Almost All and Almost Every
When it comes to the “might is right” adage, it is essential to redefine “power”. Genuine power in the international arena is not about sheer force; it is about the recognition that the law bestows upon actions. When power lacks legitimacy, it is nothing more than reckless capability. Take Russia’s claims and annexations in Ukraine. Now, does it really make Russia powerful?
Despite Azerbaijan’s thuggish behavior, international law, including the prohibition of arbitrary use of force, remains both valid and vital. If we want to do more than just blame the world for our misfortunes, we must understand how the law runs.

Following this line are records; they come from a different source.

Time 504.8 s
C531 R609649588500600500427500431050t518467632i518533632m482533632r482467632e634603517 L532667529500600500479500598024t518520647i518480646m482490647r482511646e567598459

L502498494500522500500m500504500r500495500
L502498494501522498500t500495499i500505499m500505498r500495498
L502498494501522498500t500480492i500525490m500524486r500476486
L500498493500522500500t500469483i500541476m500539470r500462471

Our once-sturdy global security system, if it ever truly existed, is now facing unprecedented strain. But here is the thing – in these tumultuous times, these arguments make more sense than ever. There is no alternative but to grasp onto the vision that originally brought the great powers together around the table in the aftermath of World War II. It is about rediscovering those foundational principles that can help us navigate the stormy seas of the present.

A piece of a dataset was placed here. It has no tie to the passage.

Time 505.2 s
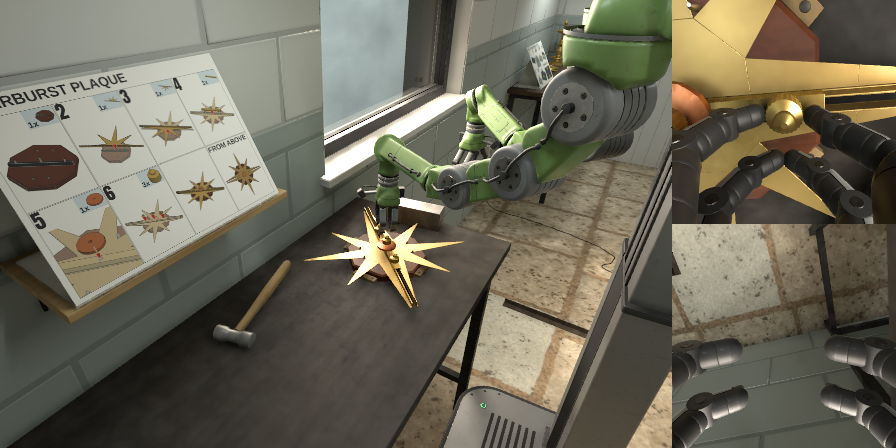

This article dissects the critique of jus ad bellum in Armenia, separating legitimate concerns about the inherent imperfections of the global legal stage from the sweeping dismissal of an unjust world that reflects a pervasive sentiment that the system is fundamentally flawed and ineffective, an argument that holds steadfast despite any efforts.
When it comes to the first layer, like any legal system, international law cannot be flawless. Crafted by states, with states as the primary enforcers, it reflects pragmatic compromises necessary in a world of sovereign entities pursuing their interests. It is not a “bug” but a feature, a necessary trade-off for a globally applicable legal framework.
Moving to the second layer, inadequate and distorted coverage, often rooted in conspiratorial concepts, contributes significantly to portraying the law as inherently unjust, formal and inoperable. This criticism remains elusive, as it resists any constructive engagement. Nevertheless, dismissing the law based on its violations is counterproductive. Otherwise, there would be no functioning law at all. Engaging in critical analysis amid the multitude of sources that broadcast and interpret international law is key to evolving a healthy and realistic environment around us.
It is unsurprising that a society in a tumultuous region like ours may struggle to recognize that the prohibition of the use of force operates within a broader perspective of its long-term socio-historical context. The desire for immediate reforms to address contemporary issues is only natural. However, the international legal system functions as a slow-burn project focused on long-term progress. In this context, the current system stands as an unprecedented and still evolving achievement in the history of international law.
“Almost all and almost every” represents the pinnacle of what international law can achieve, and in this context, “almost” carries significant weight.